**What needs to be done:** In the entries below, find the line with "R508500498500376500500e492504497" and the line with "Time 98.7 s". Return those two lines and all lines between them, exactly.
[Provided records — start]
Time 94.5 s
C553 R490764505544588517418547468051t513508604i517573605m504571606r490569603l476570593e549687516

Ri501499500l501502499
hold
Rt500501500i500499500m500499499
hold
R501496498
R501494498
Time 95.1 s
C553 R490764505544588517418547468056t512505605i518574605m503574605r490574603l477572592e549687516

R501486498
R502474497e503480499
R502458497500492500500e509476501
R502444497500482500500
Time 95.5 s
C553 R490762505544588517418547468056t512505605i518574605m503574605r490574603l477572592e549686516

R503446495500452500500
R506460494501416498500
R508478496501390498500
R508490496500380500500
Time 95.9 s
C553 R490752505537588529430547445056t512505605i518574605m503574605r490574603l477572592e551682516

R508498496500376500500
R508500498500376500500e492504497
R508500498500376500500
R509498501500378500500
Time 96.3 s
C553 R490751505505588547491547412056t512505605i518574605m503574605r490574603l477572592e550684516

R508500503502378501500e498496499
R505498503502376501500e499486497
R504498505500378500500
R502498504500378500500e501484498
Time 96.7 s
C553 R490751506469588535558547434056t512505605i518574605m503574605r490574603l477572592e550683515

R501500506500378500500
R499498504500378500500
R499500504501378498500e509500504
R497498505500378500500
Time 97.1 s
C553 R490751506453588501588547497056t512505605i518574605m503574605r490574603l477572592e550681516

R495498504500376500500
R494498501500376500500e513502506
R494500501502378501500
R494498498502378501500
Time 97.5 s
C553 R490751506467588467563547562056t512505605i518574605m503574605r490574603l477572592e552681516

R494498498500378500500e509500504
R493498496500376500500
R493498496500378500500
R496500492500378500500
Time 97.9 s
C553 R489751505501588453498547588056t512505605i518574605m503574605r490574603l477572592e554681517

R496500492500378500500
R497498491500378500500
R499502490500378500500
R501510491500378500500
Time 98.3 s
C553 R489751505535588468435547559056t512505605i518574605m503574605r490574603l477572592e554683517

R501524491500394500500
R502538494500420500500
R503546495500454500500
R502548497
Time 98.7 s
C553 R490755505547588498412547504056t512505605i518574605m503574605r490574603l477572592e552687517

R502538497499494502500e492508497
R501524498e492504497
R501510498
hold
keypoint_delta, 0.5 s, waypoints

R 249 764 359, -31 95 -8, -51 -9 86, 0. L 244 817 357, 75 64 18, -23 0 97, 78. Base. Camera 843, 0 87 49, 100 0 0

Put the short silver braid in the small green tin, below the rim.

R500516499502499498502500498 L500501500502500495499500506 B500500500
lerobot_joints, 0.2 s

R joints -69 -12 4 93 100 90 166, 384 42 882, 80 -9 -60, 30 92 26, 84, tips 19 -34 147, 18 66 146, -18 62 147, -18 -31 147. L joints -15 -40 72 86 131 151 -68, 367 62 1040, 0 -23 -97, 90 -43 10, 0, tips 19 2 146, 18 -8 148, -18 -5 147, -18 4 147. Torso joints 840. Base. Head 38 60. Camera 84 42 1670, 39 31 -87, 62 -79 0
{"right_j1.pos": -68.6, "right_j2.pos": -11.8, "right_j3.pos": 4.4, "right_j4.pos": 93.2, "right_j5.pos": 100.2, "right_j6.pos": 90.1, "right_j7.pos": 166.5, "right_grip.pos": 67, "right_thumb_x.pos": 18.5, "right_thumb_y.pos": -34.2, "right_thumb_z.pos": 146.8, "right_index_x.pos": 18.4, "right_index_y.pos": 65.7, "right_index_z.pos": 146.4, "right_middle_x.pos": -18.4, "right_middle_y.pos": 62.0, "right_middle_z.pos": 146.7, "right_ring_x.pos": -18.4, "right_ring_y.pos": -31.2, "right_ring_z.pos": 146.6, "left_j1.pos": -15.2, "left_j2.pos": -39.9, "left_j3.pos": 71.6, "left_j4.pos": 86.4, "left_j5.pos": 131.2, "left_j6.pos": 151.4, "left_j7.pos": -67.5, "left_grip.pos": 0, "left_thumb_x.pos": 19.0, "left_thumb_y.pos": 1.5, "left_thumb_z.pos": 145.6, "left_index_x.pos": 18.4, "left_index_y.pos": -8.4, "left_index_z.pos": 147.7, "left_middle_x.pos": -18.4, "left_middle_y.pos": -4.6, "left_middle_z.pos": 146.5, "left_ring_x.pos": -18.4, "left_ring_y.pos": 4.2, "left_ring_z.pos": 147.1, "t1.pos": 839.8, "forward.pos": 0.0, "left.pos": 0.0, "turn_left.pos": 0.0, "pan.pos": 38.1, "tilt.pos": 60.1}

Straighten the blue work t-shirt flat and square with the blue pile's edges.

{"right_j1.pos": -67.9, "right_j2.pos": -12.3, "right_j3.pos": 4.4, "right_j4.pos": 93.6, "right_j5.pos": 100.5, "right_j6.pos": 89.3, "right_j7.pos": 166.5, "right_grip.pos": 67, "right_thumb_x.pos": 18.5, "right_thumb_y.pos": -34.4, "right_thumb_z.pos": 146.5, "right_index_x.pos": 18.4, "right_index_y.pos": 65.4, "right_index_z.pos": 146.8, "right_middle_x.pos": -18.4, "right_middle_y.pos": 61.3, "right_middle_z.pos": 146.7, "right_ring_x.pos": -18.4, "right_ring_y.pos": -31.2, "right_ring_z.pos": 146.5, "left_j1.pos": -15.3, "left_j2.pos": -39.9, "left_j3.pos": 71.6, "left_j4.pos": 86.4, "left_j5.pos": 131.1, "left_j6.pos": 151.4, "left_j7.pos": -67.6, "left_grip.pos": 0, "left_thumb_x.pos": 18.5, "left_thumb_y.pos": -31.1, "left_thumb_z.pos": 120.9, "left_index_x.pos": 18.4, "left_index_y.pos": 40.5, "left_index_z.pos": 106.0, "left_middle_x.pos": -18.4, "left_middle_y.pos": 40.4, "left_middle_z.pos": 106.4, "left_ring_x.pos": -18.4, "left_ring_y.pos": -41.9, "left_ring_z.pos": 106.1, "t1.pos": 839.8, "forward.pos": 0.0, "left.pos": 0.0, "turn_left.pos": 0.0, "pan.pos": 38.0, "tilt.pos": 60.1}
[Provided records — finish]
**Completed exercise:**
R508500498500376500500e492504497
R508500498500376500500
R509498501500378500500
Time 96.3 s
C553 R490751505505588547491547412056t512505605i518574605m503574605r490574603l477572592e550684516

R508500503502378501500e498496499
R505498503502376501500e499486497
R504498505500378500500
R502498504500378500500e501484498
Time 96.7 s
C553 R490751506469588535558547434056t512505605i518574605m503574605r490574603l477572592e550683515

R501500506500378500500
R499498504500378500500
R499500504501378498500e509500504
R497498505500378500500
Time 97.1 s
C553 R490751506453588501588547497056t512505605i518574605m503574605r490574603l477572592e550681516

R495498504500376500500
R494498501500376500500e513502506
R494500501502378501500
R494498498502378501500
Time 97.5 s
C553 R490751506467588467563547562056t512505605i518574605m503574605r490574603l477572592e552681516

R494498498500378500500e509500504
R493498496500376500500
R493498496500378500500
R496500492500378500500
Time 97.9 s
C553 R489751505501588453498547588056t512505605i518574605m503574605r490574603l477572592e554681517

R496500492500378500500
R497498491500378500500
R499502490500378500500
R501510491500378500500
Time 98.3 s
C553 R489751505535588468435547559056t512505605i518574605m503574605r490574603l477572592e554683517

R501524491500394500500
R502538494500420500500
R503546495500454500500
R502548497
Time 98.7 s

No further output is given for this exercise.